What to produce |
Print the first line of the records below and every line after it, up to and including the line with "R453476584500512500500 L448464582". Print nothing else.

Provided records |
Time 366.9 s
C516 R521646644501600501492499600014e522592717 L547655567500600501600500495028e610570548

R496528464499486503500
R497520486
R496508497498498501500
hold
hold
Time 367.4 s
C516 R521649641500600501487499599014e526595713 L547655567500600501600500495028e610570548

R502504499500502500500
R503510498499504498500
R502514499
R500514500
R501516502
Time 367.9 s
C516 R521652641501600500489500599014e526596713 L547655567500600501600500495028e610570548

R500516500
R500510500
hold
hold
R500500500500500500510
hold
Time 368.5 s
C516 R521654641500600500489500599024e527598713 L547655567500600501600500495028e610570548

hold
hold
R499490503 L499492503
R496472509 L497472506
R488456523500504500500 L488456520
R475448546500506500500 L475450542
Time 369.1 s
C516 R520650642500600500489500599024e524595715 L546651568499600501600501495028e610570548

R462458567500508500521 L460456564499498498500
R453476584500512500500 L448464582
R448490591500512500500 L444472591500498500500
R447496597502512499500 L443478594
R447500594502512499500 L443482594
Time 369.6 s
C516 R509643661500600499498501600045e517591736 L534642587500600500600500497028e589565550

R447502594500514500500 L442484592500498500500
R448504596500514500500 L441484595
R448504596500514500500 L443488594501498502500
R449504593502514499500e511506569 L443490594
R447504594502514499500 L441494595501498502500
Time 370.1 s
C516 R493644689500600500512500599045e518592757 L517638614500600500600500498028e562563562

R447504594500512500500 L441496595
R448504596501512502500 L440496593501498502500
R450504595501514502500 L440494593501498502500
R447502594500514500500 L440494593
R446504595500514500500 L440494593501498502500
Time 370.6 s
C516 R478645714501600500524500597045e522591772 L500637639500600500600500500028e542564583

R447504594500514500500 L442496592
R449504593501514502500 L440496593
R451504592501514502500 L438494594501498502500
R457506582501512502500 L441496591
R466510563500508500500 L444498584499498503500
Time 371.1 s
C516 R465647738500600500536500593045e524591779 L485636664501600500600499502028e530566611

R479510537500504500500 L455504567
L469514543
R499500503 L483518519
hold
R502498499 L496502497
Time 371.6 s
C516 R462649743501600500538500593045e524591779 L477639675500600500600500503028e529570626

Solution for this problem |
Time 366.9 s
C516 R521646644501600501492499600014e522592717 L547655567500600501600500495028e610570548

R496528464499486503500
R497520486
R496508497498498501500
hold
hold
Time 367.4 s
C516 R521649641500600501487499599014e526595713 L547655567500600501600500495028e610570548

R502504499500502500500
R503510498499504498500
R502514499
R500514500
R501516502
Time 367.9 s
C516 R521652641501600500489500599014e526596713 L547655567500600501600500495028e610570548

R500516500
R500510500
hold
hold
R500500500500500500510
hold
Time 368.5 s
C516 R521654641500600500489500599024e527598713 L547655567500600501600500495028e610570548

hold
hold
R499490503 L499492503
R496472509 L497472506
R488456523500504500500 L488456520
R475448546500506500500 L475450542
Time 369.1 s
C516 R520650642500600500489500599024e524595715 L546651568499600501600501495028e610570548

R462458567500508500521 L460456564499498498500
R453476584500512500500 L448464582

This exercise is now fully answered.